I'm curious that async makes you want to stay away - with practically everything else being async nowadays :)

Good point. I try to use sync if I can because it can be a pain to working out what has gone wrong in exceptions from an async method.

I don't think NpgsqlConnection.Settings should be NET6.0-only

I definitely have an error in the netstandard2.1 version, with the Settings part the error is shown below

Error   CS1061  
'NpgsqlConnection' does not contain a definition for 'Settings' and no accessible extension method 'Settings' accepting a first argument of type 'NpgsqlConnection' could be found (are you missing a using directive or an assembly reference?)    

TestSupport (net6.0) - Available
TestSupport (netstandard2.1) - Not Available

I have spent an hour looking at different version of Npgsql etc. trying to fix this error, but can't find the problem. What I do know is you only added the if (conn.Settings.ServerCompatibilityMode == ServerCompatibilityMode.Redshift)... in the 6.0.0 version so I'm going to comment out with #if NET6_0_OR_GREATER.

Yeah... It doesn't actually need to reference NpgsqlSqlGenerationHelper - it just needs the provider implementation for ISqlGenerationHelper.

I'll stick with the internal code for now. If its still a problem in the later version I can fix it then.

roji commented 2 years ago

I did try DROP SCHEMA public CASCADE and its slower Respawn and about the same as your cleaner - about 4 seconds for small table. I prefer your cleaner as DROP SCHEMA public CASCADE is about the same time and your cleaner drops other things like functions.

Wow, that's really surprising... I'll do a bit of playing around too to see what I can come up with.

Note that dropping the schema also drops functions, since functions are always created in a schema - the same is true for most other object types (even custom types). In fact, this makes schema dropping must easier and more reliable: with the cleaner, I have to implement specific reverse-engineering and functions, types, etc., where dropping the schema just drops everything.

I definitely have an error in the netstandard2.1 version, with the Settings part the error is shown below

I think I may know what's going on... NpgsqlConnection.Settings was only publicly exposed in Npgsql 6.0 (https://github.com/npgsql/npgsql/pull/3570), are you by any chance using older version of Npgsql when testing netstandard2.1? If you use Npgsql 6.0 everywhere (it supports netstandard2.0), you should be fine.

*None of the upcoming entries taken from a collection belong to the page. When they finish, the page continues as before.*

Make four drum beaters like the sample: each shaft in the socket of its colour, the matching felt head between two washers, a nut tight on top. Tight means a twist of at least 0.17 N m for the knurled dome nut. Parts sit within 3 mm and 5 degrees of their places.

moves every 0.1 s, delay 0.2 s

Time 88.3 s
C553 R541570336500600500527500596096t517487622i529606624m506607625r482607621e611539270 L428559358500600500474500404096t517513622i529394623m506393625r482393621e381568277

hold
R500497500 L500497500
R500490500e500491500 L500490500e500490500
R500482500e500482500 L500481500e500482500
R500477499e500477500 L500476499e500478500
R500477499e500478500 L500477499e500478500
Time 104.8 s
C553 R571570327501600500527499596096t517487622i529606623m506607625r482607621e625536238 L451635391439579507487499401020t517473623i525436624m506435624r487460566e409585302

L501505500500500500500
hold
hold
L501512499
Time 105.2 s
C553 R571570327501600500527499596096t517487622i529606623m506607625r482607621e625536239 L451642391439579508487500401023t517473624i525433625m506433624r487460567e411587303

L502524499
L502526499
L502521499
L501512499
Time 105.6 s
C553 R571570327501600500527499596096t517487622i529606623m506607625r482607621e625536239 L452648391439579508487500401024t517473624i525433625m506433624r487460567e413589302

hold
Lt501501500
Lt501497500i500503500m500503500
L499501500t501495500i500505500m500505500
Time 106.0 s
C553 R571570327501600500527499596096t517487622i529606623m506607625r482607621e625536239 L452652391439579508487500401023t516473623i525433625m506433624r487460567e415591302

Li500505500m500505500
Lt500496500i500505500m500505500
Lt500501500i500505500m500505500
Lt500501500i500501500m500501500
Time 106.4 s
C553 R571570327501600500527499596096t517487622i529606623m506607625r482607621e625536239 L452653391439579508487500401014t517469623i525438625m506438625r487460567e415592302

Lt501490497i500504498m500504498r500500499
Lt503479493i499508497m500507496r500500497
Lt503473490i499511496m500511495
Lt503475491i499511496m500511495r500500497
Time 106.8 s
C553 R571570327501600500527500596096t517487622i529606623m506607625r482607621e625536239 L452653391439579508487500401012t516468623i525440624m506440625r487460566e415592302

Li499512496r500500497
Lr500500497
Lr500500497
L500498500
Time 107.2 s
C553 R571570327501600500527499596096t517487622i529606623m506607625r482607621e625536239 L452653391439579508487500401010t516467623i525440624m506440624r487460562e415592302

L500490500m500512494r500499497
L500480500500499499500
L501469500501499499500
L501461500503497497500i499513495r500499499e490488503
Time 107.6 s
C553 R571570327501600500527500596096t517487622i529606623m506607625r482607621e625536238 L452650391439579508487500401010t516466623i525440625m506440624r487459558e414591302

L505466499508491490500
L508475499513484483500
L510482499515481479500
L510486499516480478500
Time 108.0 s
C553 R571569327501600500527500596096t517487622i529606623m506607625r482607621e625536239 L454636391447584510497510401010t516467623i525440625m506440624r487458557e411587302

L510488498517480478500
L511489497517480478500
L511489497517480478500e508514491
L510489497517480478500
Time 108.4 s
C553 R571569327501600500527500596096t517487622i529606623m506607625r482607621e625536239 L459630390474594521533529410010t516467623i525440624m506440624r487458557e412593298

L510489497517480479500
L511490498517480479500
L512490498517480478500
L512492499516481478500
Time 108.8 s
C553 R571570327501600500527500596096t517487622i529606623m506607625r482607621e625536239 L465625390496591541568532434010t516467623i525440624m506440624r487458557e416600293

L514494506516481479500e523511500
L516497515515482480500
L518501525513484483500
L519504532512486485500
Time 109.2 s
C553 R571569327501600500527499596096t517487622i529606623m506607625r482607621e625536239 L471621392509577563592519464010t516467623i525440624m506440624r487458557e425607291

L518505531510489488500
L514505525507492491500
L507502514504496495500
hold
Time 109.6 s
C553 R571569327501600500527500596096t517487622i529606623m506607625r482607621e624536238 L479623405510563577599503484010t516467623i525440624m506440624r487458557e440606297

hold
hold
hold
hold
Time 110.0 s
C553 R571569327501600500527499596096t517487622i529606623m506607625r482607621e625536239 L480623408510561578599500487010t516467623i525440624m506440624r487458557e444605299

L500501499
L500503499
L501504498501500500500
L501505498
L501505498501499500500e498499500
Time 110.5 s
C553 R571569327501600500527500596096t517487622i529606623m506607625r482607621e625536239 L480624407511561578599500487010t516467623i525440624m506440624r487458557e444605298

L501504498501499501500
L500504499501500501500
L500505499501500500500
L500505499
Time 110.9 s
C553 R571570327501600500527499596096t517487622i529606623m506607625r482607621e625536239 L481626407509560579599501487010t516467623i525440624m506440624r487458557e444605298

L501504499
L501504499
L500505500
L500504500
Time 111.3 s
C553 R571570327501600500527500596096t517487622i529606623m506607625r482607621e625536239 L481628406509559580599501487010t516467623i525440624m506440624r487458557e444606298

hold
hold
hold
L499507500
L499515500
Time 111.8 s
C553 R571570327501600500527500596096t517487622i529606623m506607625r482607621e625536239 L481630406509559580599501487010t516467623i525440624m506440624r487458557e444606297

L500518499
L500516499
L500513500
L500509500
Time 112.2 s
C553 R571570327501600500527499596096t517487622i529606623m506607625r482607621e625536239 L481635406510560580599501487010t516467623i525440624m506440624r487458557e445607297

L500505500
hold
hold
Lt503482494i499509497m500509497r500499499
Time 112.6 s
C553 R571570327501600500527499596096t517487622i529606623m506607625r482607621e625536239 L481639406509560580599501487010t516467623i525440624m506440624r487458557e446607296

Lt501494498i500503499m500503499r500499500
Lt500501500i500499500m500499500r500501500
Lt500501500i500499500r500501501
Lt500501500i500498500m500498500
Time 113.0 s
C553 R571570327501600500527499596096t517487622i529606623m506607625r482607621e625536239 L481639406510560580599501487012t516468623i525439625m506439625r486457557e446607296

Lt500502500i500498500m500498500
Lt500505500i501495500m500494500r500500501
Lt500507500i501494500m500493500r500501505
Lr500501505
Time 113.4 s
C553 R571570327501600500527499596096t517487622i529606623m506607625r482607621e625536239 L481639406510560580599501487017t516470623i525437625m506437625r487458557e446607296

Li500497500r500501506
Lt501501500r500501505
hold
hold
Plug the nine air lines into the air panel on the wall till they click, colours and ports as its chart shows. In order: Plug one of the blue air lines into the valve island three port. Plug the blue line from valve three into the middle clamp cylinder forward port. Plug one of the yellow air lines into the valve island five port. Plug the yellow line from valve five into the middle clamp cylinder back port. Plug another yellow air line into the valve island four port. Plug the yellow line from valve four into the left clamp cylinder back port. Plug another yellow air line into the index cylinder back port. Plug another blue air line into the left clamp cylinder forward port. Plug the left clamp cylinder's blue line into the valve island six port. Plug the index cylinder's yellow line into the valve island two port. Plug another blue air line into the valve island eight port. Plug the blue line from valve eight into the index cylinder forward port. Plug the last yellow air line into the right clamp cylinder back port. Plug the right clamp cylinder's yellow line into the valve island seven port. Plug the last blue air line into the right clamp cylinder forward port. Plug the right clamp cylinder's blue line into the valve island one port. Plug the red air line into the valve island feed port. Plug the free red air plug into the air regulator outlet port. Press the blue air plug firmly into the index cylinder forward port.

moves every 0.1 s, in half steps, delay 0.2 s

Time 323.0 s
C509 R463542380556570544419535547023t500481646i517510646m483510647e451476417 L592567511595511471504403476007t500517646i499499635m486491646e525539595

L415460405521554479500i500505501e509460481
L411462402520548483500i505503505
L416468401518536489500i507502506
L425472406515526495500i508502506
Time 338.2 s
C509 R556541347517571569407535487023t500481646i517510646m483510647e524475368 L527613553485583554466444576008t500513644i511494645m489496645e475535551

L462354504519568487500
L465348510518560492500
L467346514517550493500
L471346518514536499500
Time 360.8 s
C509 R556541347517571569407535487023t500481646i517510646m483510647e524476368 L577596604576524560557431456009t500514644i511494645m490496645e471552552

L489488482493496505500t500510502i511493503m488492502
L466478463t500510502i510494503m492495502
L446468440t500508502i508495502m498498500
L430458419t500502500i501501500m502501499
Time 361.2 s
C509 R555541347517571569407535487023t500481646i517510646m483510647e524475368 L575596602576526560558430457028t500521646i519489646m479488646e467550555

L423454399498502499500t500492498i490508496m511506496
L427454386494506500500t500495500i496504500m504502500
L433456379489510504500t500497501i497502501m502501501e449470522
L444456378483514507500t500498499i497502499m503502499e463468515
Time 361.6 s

JonPSmith commented 2 years ago

Wow, that's really surprising... I'll do a bit of playing around too to see what I can come up with.

I'm NOT an expert on PostgreSQL so I leave that to you! Let me know if you come up with something.

I think I may know what's going on... NpgsqlConnection.Settings.

Ah, the netstandard2.1 version is for EF Core 5 and uses Npgsql.EntityFrameworkCore.PostgreSQL Version="5.0.10", which uses Npgsql Version="5.0.10.

roji commented 2 years ago

Yeah, then that's why... All good, it's perfectly fine to drop that Redshift part in any case. I'll do some benchmarking and post back.

roji commented 2 years ago

Here's a bit of benchmarking - DROP SCHEMA public CASCADE; CREATE SCHEMA public clearly wins on my side. This isn't a big surprise - this technique does a single roundtrip to the database, making PostgreSQL do all the work on its side. NpgsqlDatabaseCleaner, in contrast, does multiple roundtrips to find tables, sequences, functions and other database entities, and then drops each one of these in a separate DDL statement (albeit in a single roundtrip). The second is pretty much guaranteed to be slower.

Note that there's a slightly inaccuracy here, since we need to drop all schemas, and not just the public one. I did that via some procedure SQL in another benchmark method - and it works just as quickly as just dropping public.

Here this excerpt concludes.